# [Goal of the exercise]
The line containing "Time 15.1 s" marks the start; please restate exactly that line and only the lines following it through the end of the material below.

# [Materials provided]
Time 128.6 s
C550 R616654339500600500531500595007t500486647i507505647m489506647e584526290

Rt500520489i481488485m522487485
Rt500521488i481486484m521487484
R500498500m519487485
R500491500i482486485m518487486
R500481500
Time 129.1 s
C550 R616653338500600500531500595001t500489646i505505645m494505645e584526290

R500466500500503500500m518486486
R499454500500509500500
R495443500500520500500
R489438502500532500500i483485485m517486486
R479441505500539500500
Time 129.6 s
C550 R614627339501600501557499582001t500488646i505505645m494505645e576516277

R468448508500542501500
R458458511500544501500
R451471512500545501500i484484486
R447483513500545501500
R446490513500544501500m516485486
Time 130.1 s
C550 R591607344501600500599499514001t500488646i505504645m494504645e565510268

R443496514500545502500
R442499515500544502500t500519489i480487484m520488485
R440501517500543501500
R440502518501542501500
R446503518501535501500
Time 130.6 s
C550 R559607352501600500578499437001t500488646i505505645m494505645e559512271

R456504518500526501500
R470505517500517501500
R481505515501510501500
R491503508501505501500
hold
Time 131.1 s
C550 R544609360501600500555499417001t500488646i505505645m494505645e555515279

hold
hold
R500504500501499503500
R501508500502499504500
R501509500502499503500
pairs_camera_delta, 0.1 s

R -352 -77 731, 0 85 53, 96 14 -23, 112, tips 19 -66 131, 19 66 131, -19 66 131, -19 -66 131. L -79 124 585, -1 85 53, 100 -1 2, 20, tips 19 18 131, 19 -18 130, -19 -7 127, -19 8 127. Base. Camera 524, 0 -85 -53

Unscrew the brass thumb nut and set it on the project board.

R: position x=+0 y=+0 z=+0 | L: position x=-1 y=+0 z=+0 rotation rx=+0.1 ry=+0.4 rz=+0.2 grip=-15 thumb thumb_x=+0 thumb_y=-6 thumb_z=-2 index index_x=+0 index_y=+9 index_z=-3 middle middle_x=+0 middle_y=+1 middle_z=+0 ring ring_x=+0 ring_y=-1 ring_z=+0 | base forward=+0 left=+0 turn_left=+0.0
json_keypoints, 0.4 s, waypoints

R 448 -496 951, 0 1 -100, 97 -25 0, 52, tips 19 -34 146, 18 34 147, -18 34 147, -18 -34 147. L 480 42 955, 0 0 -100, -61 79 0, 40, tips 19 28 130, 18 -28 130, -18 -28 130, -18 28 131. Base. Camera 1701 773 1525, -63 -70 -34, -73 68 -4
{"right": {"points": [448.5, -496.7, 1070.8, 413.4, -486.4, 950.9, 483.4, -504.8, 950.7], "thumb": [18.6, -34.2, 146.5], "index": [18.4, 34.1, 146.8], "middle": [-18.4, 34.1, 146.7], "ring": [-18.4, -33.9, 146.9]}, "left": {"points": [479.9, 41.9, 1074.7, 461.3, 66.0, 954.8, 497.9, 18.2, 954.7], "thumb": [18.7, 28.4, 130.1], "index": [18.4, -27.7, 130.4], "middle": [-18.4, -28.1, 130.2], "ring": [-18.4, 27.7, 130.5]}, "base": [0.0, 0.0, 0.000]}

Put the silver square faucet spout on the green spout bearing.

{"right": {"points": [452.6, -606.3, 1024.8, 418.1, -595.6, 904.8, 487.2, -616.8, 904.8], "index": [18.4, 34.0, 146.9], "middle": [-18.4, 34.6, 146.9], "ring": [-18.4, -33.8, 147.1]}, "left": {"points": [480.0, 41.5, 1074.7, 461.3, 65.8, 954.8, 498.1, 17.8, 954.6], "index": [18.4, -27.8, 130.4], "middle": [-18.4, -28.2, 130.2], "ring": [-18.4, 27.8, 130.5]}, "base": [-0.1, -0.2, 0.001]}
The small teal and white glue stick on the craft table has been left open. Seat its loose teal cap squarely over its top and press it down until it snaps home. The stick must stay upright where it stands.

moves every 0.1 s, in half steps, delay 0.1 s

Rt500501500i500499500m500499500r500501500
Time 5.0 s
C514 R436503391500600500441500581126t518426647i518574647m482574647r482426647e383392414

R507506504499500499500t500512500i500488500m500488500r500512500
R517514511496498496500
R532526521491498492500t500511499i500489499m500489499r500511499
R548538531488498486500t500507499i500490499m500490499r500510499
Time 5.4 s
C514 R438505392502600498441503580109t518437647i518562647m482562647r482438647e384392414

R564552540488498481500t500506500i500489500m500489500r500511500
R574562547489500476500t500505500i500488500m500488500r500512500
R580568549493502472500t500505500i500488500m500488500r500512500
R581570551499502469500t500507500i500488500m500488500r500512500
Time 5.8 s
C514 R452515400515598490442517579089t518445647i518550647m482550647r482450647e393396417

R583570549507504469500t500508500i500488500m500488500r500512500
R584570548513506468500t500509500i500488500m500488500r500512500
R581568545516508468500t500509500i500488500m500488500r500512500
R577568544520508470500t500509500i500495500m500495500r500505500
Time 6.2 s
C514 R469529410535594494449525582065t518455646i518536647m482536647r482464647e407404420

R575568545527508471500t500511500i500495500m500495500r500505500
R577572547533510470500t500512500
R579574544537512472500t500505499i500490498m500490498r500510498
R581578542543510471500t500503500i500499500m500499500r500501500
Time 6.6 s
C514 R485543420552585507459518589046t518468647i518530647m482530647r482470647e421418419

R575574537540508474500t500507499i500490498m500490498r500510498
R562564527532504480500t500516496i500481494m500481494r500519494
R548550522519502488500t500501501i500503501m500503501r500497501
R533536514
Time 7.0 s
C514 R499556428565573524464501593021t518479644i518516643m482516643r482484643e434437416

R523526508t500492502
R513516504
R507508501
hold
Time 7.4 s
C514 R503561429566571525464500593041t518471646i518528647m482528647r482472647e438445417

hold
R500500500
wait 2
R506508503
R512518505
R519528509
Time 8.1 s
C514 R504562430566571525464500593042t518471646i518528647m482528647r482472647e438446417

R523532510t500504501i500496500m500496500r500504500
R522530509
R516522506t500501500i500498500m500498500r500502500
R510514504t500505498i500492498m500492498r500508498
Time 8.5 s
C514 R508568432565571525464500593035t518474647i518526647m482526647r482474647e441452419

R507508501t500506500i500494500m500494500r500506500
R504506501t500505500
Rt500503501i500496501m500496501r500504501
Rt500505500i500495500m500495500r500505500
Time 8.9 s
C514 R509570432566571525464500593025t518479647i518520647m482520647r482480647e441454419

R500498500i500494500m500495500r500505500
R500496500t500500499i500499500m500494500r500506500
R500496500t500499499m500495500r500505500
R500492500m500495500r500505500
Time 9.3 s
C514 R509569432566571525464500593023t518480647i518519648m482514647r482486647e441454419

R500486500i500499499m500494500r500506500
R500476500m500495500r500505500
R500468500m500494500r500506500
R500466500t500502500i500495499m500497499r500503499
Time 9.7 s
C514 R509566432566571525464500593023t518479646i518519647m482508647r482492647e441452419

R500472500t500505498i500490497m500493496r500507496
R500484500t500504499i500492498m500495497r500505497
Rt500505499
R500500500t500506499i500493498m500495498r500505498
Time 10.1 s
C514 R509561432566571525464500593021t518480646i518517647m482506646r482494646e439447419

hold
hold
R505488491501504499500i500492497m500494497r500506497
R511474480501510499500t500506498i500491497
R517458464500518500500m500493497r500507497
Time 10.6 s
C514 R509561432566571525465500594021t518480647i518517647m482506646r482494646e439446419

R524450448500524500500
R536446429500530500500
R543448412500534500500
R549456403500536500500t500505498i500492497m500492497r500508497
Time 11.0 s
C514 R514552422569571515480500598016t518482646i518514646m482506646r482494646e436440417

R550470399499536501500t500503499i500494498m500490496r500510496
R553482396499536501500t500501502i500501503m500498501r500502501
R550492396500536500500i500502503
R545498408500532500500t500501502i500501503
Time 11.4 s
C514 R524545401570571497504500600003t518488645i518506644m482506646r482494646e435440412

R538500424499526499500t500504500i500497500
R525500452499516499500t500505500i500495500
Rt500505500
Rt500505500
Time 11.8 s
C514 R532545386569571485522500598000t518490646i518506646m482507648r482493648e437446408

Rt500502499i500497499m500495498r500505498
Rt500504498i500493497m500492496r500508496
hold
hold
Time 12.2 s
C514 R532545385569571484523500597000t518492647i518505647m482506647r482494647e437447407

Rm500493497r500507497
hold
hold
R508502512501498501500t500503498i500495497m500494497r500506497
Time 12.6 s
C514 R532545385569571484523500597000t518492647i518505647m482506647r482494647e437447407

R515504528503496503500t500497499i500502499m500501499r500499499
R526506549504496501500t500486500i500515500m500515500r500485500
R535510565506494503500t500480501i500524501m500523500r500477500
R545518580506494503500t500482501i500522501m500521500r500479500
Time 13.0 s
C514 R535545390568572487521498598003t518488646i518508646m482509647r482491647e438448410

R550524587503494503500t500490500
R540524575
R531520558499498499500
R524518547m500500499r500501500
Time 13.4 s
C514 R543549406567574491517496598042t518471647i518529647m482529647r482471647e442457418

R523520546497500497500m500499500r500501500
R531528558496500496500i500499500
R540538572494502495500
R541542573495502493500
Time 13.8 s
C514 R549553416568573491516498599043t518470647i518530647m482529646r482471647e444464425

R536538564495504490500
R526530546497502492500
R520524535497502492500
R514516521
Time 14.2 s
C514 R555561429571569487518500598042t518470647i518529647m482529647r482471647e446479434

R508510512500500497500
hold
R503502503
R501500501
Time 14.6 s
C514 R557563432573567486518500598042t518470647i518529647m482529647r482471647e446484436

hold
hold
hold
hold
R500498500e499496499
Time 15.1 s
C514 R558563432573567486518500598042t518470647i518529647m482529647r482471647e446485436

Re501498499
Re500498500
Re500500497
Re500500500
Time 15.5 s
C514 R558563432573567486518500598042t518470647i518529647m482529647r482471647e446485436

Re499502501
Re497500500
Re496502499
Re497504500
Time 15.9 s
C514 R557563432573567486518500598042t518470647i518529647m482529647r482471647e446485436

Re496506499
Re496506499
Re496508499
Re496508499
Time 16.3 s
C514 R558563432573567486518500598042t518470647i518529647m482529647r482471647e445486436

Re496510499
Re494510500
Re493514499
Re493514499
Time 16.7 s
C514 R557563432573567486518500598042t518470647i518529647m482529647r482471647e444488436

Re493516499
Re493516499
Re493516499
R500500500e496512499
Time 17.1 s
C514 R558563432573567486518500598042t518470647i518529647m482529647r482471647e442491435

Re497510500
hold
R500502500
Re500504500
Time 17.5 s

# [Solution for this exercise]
Time 15.1 s
C514 R558563432573567486518500598042t518470647i518529647m482529647r482471647e446485436

Re501498499
Re500498500
Re500500497
Re500500500
Time 15.5 s
C514 R558563432573567486518500598042t518470647i518529647m482529647r482471647e446485436

Re499502501
Re497500500
Re496502499
Re497504500
Time 15.9 s
C514 R557563432573567486518500598042t518470647i518529647m482529647r482471647e446485436

Re496506499
Re496506499
Re496508499
Re496508499
Time 16.3 s
C514 R558563432573567486518500598042t518470647i518529647m482529647r482471647e445486436

Re496510499
Re494510500
Re493514499
Re493514499
Time 16.7 s
C514 R557563432573567486518500598042t518470647i518529647m482529647r482471647e444488436

Re493516499
Re493516499
Re493516499
R500500500e496512499
Time 17.1 s
C514 R558563432573567486518500598042t518470647i518529647m482529647r482471647e442491435

Re497510500
hold
R500502500
Re500504500
Time 17.5 s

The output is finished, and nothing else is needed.